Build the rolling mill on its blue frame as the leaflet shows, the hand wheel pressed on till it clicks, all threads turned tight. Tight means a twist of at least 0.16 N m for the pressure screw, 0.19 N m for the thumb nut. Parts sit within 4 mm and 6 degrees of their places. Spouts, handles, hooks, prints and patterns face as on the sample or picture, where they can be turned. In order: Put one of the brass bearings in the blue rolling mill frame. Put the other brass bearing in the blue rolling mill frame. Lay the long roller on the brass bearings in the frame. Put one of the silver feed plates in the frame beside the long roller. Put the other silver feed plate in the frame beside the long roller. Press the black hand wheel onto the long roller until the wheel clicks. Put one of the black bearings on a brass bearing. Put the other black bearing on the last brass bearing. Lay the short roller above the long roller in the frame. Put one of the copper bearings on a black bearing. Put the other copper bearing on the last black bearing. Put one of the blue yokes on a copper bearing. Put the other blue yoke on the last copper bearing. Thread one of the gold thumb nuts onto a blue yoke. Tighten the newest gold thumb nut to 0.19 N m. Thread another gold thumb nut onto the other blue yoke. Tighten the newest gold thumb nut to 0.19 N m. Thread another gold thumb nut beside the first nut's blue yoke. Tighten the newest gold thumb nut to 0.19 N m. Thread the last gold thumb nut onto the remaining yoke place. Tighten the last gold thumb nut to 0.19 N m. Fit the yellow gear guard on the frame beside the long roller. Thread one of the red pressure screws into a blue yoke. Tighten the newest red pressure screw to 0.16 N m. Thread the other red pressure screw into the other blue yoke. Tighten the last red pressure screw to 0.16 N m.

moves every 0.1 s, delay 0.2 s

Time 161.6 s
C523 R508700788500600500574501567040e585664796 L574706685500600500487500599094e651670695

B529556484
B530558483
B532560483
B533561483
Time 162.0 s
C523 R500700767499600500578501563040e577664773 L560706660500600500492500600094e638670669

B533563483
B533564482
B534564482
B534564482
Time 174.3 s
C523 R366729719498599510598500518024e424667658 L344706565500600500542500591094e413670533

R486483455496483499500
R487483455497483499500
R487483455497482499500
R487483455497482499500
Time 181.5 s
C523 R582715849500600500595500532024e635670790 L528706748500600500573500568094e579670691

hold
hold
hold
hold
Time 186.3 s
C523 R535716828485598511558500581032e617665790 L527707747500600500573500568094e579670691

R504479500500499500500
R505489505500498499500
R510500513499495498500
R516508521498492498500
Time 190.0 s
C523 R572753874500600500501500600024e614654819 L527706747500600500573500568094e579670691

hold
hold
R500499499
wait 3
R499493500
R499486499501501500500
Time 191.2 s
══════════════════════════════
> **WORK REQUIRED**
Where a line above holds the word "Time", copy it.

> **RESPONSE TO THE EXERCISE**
Time 161.6 s
Time 162.0 s
Time 174.3 s
Time 181.5 s
Time 186.3 s
Time 190.0 s
Time 191.2 s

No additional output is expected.